Выбравшись из пруда, разыскал я камень помягче, уселся поудобнее и принялся ловить за пазухой этого буяна. И так ухвачусь, и эдак уцеплюсь, все никак ни за хвост, ни за нос не могу поймать. Разобрал меня смех — наверно, зацепил ненароком щекотную косточку, — от смеха аж слезами зашелся. Стал глаза протирать и только тогда сообразил — ведь я ничего не вижу, всего ряской залепило. Оттого так долго искал.

Протер кое-как, смотрю — обступила орава пацанов, пальцами в меня тычут. Одни рябенькие, другие пестренькие, третьи веснушчатые. И у всех, должно от зависти, дух перехватило — стоят, глаза выпучили, пялятся на меня, будто на рыбу заморскую, и молчат. Вот еще, думаю, напасть, неужели к немым попал?

Не успел подумать, как у меня из ушей — хлоп, хлоп — две пробки грязи вылетели. Тогда-то я и услышал, что говорит самый храбрый из пацанов:

— Аа… ты действительно Микас Пупкус?

— Ребята, — отвечаю, — ястреба я одолел. Во-от такого, — и развел руки во всю ширь. От сильного удара все наказы старосты у меня из головы вылетели.

— Аа… может, ты Илья-пророк, с небесной колесницы от грома скатился? Может, с Марса или с Луны свалился?

— Придумал тоже. Я тебе дело говорю — во-от такой ястреб был. Как тысяча воробьев и одна муха.

— Так ты и вправду Пупкус?

— Можешь пощупать, — рассердился я.

— А почему ты не такой, как все? Почему ты черный и с зелеными косами?

— Вот бестолочь. Это же тина и грязь из пруда. Но видел бы ты, какой ястреб был — во-о-от такой…

Самые смелые подошли, ощупали меня, все мои одежки, убедились, что я не привидение и не с неба свалился, и выбрали меня атаманом. Тогда я им все без утайки и без прибавки, всю чистую правду, — вот как вам сейчас, — по три раза каждому по порядку рассказал и начал было по четвертому, да вдруг не ко времени про дом вспомнил и собрался уходить.

— Ты только нам покажи — где, только объясни — как, — упрашивали пацаны. — А потом мы сами…

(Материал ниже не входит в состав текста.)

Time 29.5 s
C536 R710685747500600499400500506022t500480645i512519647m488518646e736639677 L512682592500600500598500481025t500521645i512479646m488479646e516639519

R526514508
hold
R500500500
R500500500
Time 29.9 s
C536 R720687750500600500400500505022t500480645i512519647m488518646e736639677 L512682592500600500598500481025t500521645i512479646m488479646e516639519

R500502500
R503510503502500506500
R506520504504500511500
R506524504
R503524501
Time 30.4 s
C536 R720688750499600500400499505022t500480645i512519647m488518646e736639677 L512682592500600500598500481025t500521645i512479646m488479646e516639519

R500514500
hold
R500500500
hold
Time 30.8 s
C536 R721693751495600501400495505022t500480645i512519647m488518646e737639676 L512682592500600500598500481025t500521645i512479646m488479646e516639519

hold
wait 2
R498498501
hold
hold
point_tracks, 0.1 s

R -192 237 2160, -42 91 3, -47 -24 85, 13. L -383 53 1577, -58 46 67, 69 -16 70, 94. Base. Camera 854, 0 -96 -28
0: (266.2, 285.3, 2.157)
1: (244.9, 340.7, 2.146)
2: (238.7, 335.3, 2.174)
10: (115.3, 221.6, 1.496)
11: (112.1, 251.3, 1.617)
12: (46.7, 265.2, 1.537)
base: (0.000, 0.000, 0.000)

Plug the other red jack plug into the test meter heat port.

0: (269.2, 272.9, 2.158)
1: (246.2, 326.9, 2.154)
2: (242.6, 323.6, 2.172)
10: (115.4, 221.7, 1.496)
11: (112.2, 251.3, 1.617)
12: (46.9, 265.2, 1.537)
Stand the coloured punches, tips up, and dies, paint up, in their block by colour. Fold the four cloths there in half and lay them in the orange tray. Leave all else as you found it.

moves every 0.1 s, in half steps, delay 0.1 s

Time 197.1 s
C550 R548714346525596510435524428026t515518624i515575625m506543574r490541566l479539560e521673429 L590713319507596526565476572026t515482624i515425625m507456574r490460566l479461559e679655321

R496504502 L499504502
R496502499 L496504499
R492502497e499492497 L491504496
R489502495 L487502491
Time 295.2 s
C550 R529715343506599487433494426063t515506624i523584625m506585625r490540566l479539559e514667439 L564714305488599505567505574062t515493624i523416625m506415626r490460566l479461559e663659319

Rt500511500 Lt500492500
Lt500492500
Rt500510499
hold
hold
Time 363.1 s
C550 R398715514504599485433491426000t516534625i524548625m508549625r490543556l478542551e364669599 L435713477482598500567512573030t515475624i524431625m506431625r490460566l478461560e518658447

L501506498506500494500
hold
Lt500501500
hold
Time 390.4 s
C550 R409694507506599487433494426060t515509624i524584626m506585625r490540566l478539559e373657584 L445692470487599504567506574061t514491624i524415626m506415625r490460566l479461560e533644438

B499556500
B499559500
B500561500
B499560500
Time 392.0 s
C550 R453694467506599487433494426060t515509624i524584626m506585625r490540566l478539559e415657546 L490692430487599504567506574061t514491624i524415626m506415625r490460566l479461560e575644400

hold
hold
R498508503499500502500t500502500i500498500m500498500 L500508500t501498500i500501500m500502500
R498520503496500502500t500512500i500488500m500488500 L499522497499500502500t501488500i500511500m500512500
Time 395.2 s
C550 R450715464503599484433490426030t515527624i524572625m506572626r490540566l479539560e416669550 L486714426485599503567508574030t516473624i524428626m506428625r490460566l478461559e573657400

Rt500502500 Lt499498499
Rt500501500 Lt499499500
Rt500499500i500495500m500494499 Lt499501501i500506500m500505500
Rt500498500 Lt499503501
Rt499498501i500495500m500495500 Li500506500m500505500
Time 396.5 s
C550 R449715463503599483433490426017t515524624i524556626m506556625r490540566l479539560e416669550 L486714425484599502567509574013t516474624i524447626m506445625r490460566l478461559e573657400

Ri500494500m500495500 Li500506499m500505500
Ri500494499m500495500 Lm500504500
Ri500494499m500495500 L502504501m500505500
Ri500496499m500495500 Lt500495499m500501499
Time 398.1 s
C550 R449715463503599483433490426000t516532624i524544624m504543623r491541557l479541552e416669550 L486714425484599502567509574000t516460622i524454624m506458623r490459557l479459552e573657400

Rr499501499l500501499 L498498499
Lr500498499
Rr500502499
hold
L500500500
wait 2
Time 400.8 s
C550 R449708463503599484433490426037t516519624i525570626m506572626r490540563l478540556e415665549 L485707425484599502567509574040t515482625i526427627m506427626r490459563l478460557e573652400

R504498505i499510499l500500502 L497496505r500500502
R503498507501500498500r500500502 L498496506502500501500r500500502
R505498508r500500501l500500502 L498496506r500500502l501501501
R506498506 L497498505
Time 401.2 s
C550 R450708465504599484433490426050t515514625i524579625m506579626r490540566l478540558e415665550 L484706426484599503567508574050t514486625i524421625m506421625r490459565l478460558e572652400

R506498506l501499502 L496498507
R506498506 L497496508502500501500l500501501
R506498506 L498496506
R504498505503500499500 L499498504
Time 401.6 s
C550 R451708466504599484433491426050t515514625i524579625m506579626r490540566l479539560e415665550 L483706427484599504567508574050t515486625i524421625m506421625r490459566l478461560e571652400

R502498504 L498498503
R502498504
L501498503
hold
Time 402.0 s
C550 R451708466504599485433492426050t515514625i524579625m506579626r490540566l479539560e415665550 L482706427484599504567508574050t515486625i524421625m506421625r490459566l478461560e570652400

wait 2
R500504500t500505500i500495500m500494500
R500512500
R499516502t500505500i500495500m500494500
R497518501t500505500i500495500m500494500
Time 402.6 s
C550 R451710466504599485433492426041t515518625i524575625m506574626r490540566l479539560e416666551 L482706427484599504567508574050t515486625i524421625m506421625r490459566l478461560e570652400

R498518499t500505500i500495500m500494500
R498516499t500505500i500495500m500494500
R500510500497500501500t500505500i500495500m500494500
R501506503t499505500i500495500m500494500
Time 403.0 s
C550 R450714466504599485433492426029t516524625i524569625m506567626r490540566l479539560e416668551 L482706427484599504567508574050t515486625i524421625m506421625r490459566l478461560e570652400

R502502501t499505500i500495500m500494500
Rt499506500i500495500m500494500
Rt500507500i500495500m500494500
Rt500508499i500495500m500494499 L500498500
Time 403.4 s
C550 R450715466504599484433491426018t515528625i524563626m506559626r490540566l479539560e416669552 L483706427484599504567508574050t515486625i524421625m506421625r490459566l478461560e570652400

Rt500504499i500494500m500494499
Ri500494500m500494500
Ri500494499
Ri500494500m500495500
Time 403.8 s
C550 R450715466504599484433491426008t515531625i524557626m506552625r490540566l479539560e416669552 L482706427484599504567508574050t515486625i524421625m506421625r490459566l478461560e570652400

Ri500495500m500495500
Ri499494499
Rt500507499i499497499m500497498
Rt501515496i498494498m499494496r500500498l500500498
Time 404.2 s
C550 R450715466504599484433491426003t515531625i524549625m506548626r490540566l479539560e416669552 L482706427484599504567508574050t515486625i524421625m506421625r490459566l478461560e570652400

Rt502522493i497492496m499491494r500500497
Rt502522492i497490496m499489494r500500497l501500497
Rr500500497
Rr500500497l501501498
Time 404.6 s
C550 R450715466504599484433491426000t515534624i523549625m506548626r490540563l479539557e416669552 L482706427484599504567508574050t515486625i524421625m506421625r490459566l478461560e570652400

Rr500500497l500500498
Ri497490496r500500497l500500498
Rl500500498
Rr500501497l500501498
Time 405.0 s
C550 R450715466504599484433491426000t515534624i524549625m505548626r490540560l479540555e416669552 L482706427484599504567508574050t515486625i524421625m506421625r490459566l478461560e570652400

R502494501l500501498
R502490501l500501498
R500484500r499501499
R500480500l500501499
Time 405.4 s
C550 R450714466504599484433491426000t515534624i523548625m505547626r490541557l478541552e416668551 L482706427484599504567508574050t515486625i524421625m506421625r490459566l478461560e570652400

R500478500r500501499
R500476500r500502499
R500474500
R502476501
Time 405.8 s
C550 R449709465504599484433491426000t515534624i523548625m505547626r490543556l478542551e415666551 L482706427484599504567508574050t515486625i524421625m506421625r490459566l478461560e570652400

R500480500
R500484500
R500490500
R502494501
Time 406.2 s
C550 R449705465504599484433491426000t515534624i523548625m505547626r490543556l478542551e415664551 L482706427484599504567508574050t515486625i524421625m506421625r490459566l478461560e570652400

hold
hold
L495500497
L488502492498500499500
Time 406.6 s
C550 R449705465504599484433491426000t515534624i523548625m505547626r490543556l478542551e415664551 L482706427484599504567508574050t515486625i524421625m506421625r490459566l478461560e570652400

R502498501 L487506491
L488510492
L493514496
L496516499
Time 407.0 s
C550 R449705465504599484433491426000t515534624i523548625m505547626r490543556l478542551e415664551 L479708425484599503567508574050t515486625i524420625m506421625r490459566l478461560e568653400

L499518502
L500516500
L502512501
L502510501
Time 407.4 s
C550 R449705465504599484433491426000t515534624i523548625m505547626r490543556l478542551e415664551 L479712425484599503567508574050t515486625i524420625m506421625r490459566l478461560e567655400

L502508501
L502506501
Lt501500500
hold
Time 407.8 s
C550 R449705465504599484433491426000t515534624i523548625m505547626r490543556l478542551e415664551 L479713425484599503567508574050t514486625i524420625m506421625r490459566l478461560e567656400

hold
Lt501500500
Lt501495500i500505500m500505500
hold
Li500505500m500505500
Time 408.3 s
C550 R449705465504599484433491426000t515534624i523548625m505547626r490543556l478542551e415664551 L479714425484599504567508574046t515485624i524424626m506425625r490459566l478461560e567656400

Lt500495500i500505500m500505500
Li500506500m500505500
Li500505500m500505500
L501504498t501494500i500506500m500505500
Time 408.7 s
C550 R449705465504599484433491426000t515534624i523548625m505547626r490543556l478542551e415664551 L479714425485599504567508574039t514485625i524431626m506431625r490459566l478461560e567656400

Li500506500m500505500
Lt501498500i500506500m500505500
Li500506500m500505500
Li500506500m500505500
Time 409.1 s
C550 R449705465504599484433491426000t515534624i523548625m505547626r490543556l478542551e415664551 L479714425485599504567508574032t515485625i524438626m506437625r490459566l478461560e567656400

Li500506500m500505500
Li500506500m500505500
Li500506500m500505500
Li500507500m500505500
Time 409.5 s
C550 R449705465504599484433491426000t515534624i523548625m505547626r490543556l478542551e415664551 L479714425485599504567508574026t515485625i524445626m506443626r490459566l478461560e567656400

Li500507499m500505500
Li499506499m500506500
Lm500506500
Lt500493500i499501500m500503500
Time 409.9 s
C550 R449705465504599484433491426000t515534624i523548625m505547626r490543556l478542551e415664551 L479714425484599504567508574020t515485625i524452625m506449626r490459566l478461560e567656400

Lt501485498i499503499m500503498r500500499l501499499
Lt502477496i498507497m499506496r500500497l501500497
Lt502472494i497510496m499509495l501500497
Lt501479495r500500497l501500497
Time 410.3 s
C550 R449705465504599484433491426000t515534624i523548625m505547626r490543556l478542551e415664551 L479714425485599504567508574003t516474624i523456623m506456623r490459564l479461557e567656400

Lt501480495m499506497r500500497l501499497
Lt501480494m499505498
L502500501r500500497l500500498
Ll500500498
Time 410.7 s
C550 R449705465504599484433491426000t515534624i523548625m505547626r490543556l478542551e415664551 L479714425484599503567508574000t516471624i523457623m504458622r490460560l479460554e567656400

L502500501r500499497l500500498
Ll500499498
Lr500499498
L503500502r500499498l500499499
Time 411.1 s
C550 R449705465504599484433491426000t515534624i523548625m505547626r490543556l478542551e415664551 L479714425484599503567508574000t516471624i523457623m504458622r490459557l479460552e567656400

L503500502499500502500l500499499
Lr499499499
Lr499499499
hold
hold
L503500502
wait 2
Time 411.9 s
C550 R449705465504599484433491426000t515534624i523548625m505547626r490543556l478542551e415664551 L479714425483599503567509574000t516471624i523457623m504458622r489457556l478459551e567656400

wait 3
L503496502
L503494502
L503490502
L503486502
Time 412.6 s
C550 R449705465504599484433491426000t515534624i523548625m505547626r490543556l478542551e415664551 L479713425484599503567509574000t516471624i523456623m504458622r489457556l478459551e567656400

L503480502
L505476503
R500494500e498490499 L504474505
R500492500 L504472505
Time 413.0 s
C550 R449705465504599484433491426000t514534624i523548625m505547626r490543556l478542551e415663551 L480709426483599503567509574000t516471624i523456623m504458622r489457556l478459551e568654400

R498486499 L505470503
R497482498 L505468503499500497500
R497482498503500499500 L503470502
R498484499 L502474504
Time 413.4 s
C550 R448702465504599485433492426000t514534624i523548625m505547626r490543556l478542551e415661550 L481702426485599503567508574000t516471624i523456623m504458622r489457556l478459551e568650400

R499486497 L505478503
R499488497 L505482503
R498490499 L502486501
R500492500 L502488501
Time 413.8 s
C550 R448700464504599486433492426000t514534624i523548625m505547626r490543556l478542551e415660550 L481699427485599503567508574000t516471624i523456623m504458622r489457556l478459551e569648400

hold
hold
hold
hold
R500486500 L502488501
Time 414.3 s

Дома мне никто даже и не думал сочувствовать. Дедушка пыхтел трубочкой в углу и не поднимал головы. Бабушка, отвернувшись, вязала чулок. Отец смотрел в окно и пальцами наигрывал на губах охотничий марш. Мама в такт гремела горшками у плиты и делала вид, будто меня не замечает. Было ясно: баня уже истоплена, розги замочены, только еще не договорено, кто первый примется за меня.

"Хоть бы ребятня от окон убралась, уважение к своему атаману проявила!" — подумал я с горечью, а своим сказал:

— Делайте, что хотите, только ястреб и вправду был громадный…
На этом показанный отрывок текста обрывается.